Breaking bread together and sharing a glass of grape juice/wine – elements of Jesus’ last supper with his disciples – was a way for his followers to remember Jesus after he was gone.

We have grown so accustomed to this ritual, that we don’t feel any surprise in Jesus’ words. But for his first followers, there would have been shock!

First, to ask us to “remember” him suggests that he will not be there with them. (!) Jesus had already said that he would be handed over to the Gentiles, and be killed, and (on the third day) rise again. But his followers had not taken it to heart. (!) We know Jesus had mentioned it several times, but now – with these words at the last supper – it hits them: Jesus really means it! And it’s coming soon. “Do this in remembrance of me.” And he added: “I tell you, that from now on I shall not drink of the fruit of the vine until the Kingdom of God comes.” (Luke 22:18) This is literally Jesus’ Last Supper!

The second thing that should surprise us is that the elements of the Exodus story (the “Passover” story of liberation from slavery) already had their specific associated meanings. (!) The unleavened bread indicates hasty departure (right?), the bitter herbs indicate conditions of slavery (right?), the blood of the lamb is what “saved them” from death. Everybody knows what the various elements mean! How can Jesus ask us to remember him instead of Moses?

Brian McLaren says that the original Passover of the Exodus-story recalled one kind of liberation – liberation from slavery in Egypt: overturning the power of Pharaoh, the political and military and economic oppression of one class of people as “slaves” and the others as their “masters.”[5] But the broken bread and the common cup (which Jesus would have us notice) suggest another kind of liberation…

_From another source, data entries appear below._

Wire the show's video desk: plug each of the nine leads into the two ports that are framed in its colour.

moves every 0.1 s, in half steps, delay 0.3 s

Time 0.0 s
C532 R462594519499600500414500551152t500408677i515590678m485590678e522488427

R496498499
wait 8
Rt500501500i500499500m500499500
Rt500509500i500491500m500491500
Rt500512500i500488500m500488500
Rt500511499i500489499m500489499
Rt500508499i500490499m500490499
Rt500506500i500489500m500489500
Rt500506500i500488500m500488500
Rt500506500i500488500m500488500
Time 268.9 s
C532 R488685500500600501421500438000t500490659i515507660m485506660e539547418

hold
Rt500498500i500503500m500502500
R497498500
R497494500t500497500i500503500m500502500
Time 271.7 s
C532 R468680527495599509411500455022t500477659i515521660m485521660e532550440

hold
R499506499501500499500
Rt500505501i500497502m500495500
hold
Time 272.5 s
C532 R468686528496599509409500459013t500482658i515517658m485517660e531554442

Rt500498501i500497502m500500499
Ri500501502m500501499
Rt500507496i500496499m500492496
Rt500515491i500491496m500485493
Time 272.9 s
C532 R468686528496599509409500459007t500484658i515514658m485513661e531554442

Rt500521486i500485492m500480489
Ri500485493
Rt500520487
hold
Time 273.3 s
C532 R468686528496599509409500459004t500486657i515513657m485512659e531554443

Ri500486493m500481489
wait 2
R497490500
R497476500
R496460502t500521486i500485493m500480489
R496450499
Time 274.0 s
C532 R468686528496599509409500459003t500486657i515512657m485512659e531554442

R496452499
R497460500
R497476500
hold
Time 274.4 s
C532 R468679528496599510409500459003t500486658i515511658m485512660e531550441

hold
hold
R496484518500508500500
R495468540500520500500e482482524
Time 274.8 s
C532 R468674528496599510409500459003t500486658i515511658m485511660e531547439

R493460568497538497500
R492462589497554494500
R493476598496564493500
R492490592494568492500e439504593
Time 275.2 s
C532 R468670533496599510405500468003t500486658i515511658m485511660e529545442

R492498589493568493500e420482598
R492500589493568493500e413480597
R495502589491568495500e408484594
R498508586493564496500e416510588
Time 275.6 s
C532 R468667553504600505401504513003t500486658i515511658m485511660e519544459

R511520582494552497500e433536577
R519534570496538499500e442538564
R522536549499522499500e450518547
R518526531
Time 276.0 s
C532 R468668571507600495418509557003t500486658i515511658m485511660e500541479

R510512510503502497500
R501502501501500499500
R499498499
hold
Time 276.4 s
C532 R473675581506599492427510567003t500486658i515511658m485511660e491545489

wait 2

If the first Passover got people out from under the heel of the slave masters, this meal gets them out from the desire to be slave masters in the first place. (!) This meal celebrates a new model of community, based in self-giving, being blessed and being broken, one’s lifeblood given for the well-being of others… a new covenant.

The bread… “This is my body, given for you. Do this in remembrance of me.”

The cup of wine: “This cup… is the new covenant in my blood.” A covenant of forgiveness. A promise of always being there, with them… even when Jesus is no longer seen by them.

To keep Jesus present in our lives, we just need to break bread together (as often as possible), and remember Him. The next time you lift a glass of wine… remember to “toast” Jesus, our Savior.

Our choir put it like this: “In remembrance of me, eat this bread.

In remembrance of me, drink this wine. In remembrance of me,

pray for the time when God’s own will is done. In remembrance of me, heal the sick. In remembrance of me, feed the poor. In remembrance of me, open the door and let your neighbors in. … In remembrance of me, search for truth. In remembrance of me, always love. In remembrance of me, don’t look above… but in your heart… Look in your heart for love. Do this in remembrance of me.” (words by Ragan Courtney, music by Buryl Red, 1972)

Amen.

[1] Wilson, John Rowan, “The Mind”, New York: Time-Life Books, 1964, page 9

[2] Ibid., page 11

[3] Ibid., page 13

[4] Jaynes, Julian, “The Origins of Consciousness in the Break-down of the Bi-cameral Mind”, Boston: Houghton Mifflin Company, 1972, page 6

[5] McLaren, Brian D., “We Make the Road by Walking”, New York: Jericho Books, 2014, page 154.